Multiple Objectives Dynamics Optimization of SA349/2 Rotor Blades for Aeroelastic Stability
WANG Hong –zhou1; SUN Zhuang2; LIU Yong1;ZHANG Cheng-lin1
(1 National Key Laboratory of Rotorcraft Aeromechanics, Nanjing University of Aeronautics and Astronautics, Nanjing 210016, China; 2 People’s Liberation Army 122 Military Representative Office Plant, Harbin, 150066, China )

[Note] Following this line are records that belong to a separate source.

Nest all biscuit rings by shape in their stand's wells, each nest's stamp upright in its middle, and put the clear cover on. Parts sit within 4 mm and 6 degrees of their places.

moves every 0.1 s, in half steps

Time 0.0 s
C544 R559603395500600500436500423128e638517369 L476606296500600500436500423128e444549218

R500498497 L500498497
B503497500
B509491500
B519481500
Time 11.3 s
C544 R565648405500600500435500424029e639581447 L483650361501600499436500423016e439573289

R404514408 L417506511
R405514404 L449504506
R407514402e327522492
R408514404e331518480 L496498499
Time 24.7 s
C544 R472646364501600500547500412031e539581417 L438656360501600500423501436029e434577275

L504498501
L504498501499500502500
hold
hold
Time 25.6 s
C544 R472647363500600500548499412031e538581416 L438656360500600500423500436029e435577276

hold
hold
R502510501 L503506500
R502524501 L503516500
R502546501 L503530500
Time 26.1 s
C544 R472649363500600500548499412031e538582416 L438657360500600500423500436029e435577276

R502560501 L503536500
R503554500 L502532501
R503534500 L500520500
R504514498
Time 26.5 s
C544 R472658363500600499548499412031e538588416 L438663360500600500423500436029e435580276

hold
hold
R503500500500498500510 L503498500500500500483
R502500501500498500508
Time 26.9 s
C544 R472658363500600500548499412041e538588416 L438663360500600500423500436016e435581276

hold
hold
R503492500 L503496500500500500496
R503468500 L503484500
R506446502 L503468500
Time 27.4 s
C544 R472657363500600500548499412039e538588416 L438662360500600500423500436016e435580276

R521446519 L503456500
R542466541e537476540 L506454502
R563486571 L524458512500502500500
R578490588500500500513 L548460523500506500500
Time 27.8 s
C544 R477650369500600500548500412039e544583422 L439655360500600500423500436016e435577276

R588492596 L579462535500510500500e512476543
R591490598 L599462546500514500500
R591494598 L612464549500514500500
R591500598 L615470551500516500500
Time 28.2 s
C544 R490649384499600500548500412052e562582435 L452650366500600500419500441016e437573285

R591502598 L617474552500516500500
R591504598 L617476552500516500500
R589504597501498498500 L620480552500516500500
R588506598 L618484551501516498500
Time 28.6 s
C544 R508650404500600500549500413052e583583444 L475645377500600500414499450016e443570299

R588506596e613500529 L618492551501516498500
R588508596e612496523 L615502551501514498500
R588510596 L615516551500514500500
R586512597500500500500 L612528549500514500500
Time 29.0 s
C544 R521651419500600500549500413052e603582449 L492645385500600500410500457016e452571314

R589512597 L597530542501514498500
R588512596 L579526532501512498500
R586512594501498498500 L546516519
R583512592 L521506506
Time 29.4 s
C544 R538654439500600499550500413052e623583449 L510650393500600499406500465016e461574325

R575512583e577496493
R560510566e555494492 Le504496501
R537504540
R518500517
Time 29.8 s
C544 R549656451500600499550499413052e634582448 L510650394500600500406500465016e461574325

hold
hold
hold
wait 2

Abstract: The aeroelastic and dynamic analysis model of rotor blade was built based on the finite element approach (FEM). Multiple objectives optimization of a rotor blade was investigated to reduce the blade mass and the stress at blade root. Constraints on frequency placement, autorotational inertia, and aeroelastic stability of the blade were concerned. The sensitivity analysis of the objectives and constraints was conducted with the computation method based on chain rule. The optimization was carroed out satisfactorily by using the response surface model and simulated annealing algorithm. Taking the SA349-2 rotor blade as an optinization exaple, it is shown that the optimum solution results in a 1.05 times increase of autorotational inertia, a 6.0%~7.2% reduction of total mass of the rotor blade and a reduction in the peak-to-peak blade stress of 5.9%~7.1%,satisfying the constraint conditions of blade rotating frequencies , autorotational inertia ,aeroelastic stability and so on.